Book a consultation with our team or request an example IOLTA reconciliation report to see exactly how this should work for your firm. Don't wait for an overdraft notice to find out your records aren't clean.
Resources
- Kansas Rules of Professional Conduct, Rule 1.15 — The governing rule for safekeeping client property in Kansas
- Kansas Supreme Court Rule 225 — The Kansas IOLTA rule authorizing the program
- Kansas Supreme Court Rule 226 — Overdraft notification requirements for financial institutions
- Kansas Disciplinary Administrator — Oversight body for attorney discipline in Kansas
- IOLTA Reconciliation Example (YouTube) — A walkthrough of a completed three-way IOLTA reconciliation report
- Law Firm Velocity Trust Accounting Services — How we help Kansas law firms stay compliant
- Law Firm Velocity IOLTA Resources — State-by-state IOLTA guidance for attorneys
Frequently Asked Questions
Is IOLTA participation mandatory for Kansas attorneys?
Yes. Kansas attorneys who handle client funds that are nominal in amount or held for a short period must deposit those funds in an IOLTA account. Participation is not voluntary. Under KRPC 1.15, the obligation is tied to the nature of the funds, not the size of the firm or the attorney's preference. Solo practitioners and large firms alike must comply.
How often do Kansas attorneys need to reconcile their IOLTA accounts?
Kansas attorneys are required to perform a three-way trust account reconciliation every month. The three-way reconciliation means the attorney's check register, the sum of all client ledger balances, and the bank statement balance must all match. Monthly reconciliation is not a best practice. It's a requirement, and records of each reconciliation should be retained for at least five years.
What happens if a Kansas IOLTA account is overdrawn?
Kansas Supreme Court Rule 226 requires banks to notify the Kansas Disciplinary Administrator any time a trust account is overdrawn, even briefly.
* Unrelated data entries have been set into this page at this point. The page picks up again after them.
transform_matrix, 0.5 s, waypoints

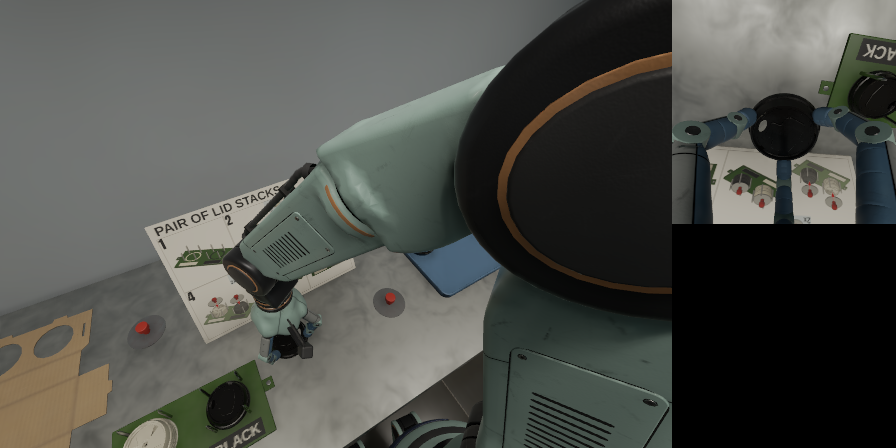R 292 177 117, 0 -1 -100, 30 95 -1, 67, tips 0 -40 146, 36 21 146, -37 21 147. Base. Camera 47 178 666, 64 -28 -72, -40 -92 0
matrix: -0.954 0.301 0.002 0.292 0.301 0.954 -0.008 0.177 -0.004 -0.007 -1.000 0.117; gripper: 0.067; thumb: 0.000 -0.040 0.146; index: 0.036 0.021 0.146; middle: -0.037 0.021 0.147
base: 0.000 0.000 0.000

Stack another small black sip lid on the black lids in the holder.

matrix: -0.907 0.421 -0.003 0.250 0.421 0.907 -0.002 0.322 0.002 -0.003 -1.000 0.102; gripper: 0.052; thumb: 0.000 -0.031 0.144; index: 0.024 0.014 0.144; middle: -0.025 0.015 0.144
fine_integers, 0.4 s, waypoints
The Disciplinary Administrator will likely contact the attorney for an explanation. Depending on the circumstances, the attorney may face a formal investigation. An overdraft caused by a bank error should still be addressed immediately, with clear documentation that the error originated with the bank.
Can a Kansas attorney pay bank fees from the IOLTA account?
Generally, no. Bank fees are a firm expense and should be paid from the operating account. The one narrow exception is that Kansas rules may permit a small, fixed amount of firm funds to be held in the trust account to cover routine account maintenance fees, but this is limited and must not come from client funds. Attorneys should review their bank's fee structure and ensure no client funds are depleted to cover banking costs.
How long must Kansas attorneys keep trust account records?
KRPC 1.15 requires Kansas attorneys to retain trust account records for five years after the final disposition of each matter. This includes client ledgers, the trust account check register or journal, monthly bank statements, deposit records, canceled checks or copies, and all monthly reconciliation reports. When a client relationship ends, the five-year clock starts from the date of final disposition, not from the last transaction.